What is Special Journal
A large enterprise has a large volume of business transactions therefore it becomes essential to divide the journal into certain subsidiary books. These subsidiary books are also termed as the book of original entry or special journals.
Use of Special Journal
A special journal is useful in a manual accounting or bookkeeping system because it eliminates the time-consuming task of recording all debit and credit general ledger account names and figures in a general journal. The total numbers of these journals are passed to the general ledger in summary form on a regular basis. Transactions are reported in special journals in chronological order, making transactions easier to study.
Examples of Special Journals:
The following are the main subsidiary books generally maintained by a business:
In this book all cash receipts and payments are recorded in chronological order, all cash receipts are recorded on the debit side and all cash payments are recorded on the credit side.
It contains the account of all those suppliers of creditors from whom goods are purchased on credit for the purpose of resale only it is also called creditors or account payable ledger.
It contains the account of all those customers debtors to whom goods were sold on credit only it is also called debtors or account receivable ledger.
Purchase return and allowance journal:
In this book transactions relating to the goods returned to the suppliers are recorded it does not record the return of goods that were purchased on a cash basis.
Sales return and allowance journal
In this book transactions relating to the goods returned by the customers are recorded it does not record the return of goods that were sold on a cash basis.
With today’s low-cost and efficient accounting tools, the advantages of using a special journal instead of a general journal for routine transactions have vanished. For example, when a sales invoice is created with accounting software, the general ledger and subsidiary accounts are automatically and correctly updated.
General Journal Vs. Special Journal
The difference between special journal and general journal is stated below:
The General Journal is used to record all business activities in chronological order. It consists of two lines (debit and credit) and is used by the majority of businesses, ranging from a home-based enterprise to a complex manufacturing sector. Routine operations for a small company should be easily handled by a single accounting journal. The general journal is created using the transaction note/receipt that the corporation received/issued.
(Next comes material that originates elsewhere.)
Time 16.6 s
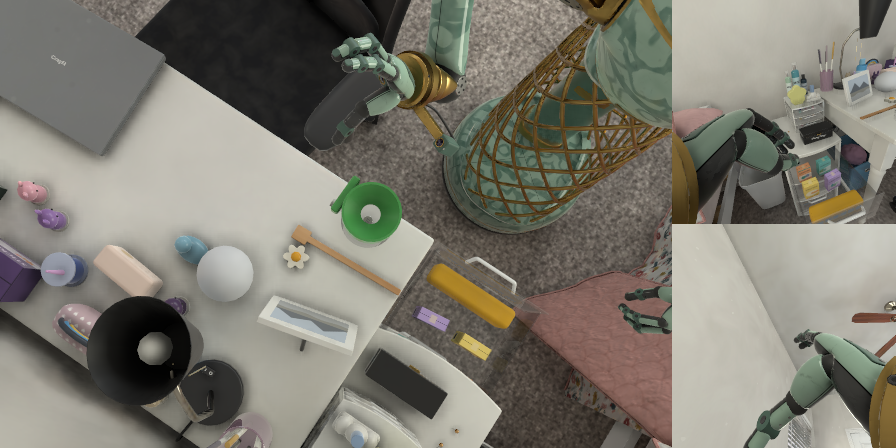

Specialized journals are created to support the general journal with more complex transaction processes. Owing to the vast number of transactions that occur per day, the trading and manufacturing industries typically use this journal. Using a single journal for all businesses to classify similar transactions (such as sales and purchases) or trace high-intensity transactions would make it too complicated. As a result, sales transactions are reported in the sales journal, purchases in the purchasing journal, and cash receipts and payments in the cash journal.